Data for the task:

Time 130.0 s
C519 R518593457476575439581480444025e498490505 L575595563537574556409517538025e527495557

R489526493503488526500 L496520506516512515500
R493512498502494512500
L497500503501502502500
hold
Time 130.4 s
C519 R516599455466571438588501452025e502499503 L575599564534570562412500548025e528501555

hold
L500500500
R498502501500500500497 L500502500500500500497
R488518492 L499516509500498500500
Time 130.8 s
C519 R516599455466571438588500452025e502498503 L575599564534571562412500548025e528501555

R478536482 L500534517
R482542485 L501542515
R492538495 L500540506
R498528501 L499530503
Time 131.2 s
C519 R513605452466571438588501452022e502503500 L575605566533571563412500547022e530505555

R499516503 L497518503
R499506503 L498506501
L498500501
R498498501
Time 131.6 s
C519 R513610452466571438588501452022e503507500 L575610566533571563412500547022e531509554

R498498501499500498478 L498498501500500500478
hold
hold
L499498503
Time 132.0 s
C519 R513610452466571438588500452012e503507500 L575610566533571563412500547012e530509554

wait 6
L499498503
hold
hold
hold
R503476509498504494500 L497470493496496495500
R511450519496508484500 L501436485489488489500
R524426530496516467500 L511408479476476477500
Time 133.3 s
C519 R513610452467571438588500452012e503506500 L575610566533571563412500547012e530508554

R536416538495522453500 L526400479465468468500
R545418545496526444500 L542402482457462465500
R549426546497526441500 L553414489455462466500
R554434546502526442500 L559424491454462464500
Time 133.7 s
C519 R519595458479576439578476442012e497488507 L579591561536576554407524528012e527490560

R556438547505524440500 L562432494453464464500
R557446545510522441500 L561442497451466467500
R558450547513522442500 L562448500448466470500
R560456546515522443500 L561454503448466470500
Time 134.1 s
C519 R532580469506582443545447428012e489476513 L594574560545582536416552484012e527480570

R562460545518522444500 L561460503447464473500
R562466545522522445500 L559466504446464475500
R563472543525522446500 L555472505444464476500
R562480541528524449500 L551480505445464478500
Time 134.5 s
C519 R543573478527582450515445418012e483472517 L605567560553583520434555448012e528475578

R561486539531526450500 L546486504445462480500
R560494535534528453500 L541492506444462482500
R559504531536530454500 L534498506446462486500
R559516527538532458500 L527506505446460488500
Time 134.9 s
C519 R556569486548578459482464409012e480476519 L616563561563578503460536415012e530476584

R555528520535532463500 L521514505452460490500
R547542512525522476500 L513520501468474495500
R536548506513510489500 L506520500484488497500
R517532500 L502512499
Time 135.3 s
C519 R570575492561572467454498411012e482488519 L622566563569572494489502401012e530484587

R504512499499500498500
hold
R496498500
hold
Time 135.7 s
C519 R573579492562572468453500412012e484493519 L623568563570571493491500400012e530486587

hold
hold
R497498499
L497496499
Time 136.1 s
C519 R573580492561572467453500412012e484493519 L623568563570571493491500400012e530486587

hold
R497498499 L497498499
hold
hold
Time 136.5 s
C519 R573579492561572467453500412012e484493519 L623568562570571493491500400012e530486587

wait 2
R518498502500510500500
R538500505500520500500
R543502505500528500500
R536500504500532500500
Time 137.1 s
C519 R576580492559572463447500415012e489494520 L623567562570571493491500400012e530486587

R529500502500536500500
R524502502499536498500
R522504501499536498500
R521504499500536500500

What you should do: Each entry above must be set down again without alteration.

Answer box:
Time 130.0 s
C519 R518593457476575439581480444025e498490505 L575595563537574556409517538025e527495557

R489526493503488526500 L496520506516512515500
R493512498502494512500
L497500503501502502500
hold
Time 130.4 s
C519 R516599455466571438588501452025e502499503 L575599564534570562412500548025e528501555

hold
L500500500
R498502501500500500497 L500502500500500500497
R488518492 L499516509500498500500
Time 130.8 s
C519 R516599455466571438588500452025e502498503 L575599564534571562412500548025e528501555

R478536482 L500534517
R482542485 L501542515
R492538495 L500540506
R498528501 L499530503
Time 131.2 s
C519 R513605452466571438588501452022e502503500 L575605566533571563412500547022e530505555

R499516503 L497518503
R499506503 L498506501
L498500501
R498498501
Time 131.6 s
C519 R513610452466571438588501452022e503507500 L575610566533571563412500547022e531509554

R498498501499500498478 L498498501500500500478
hold
hold
L499498503
Time 132.0 s
C519 R513610452466571438588500452012e503507500 L575610566533571563412500547012e530509554

wait 6
L499498503
hold
hold
hold
R503476509498504494500 L497470493496496495500
R511450519496508484500 L501436485489488489500
R524426530496516467500 L511408479476476477500
Time 133.3 s
C519 R513610452467571438588500452012e503506500 L575610566533571563412500547012e530508554

R536416538495522453500 L526400479465468468500
R545418545496526444500 L542402482457462465500
R549426546497526441500 L553414489455462466500
R554434546502526442500 L559424491454462464500
Time 133.7 s
C519 R519595458479576439578476442012e497488507 L579591561536576554407524528012e527490560

R556438547505524440500 L562432494453464464500
R557446545510522441500 L561442497451466467500
R558450547513522442500 L562448500448466470500
R560456546515522443500 L561454503448466470500
Time 134.1 s
C519 R532580469506582443545447428012e489476513 L594574560545582536416552484012e527480570

R562460545518522444500 L561460503447464473500
R562466545522522445500 L559466504446464475500
R563472543525522446500 L555472505444464476500
R562480541528524449500 L551480505445464478500
Time 134.5 s
C519 R543573478527582450515445418012e483472517 L605567560553583520434555448012e528475578

R561486539531526450500 L546486504445462480500
R560494535534528453500 L541492506444462482500
R559504531536530454500 L534498506446462486500
R559516527538532458500 L527506505446460488500
Time 134.9 s
C519 R556569486548578459482464409012e480476519 L616563561563578503460536415012e530476584

R555528520535532463500 L521514505452460490500
R547542512525522476500 L513520501468474495500
R536548506513510489500 L506520500484488497500
R517532500 L502512499
Time 135.3 s
C519 R570575492561572467454498411012e482488519 L622566563569572494489502401012e530484587

R504512499499500498500
hold
R496498500
hold
Time 135.7 s
C519 R573579492562572468453500412012e484493519 L623568563570571493491500400012e530486587

hold
hold
R497498499
L497496499
Time 136.1 s
C519 R573580492561572467453500412012e484493519 L623568563570571493491500400012e530486587

hold
R497498499 L497498499
hold
hold
Time 136.5 s
C519 R573579492561572467453500412012e484493519 L623568562570571493491500400012e530486587

wait 2
R518498502500510500500
R538500505500520500500
R543502505500528500500
R536500504500532500500
Time 137.1 s
C519 R576580492559572463447500415012e489494520 L623567562570571493491500400012e530486587

R529500502500536500500
R524502502499536498500
R522504501499536498500
R521504499500536500500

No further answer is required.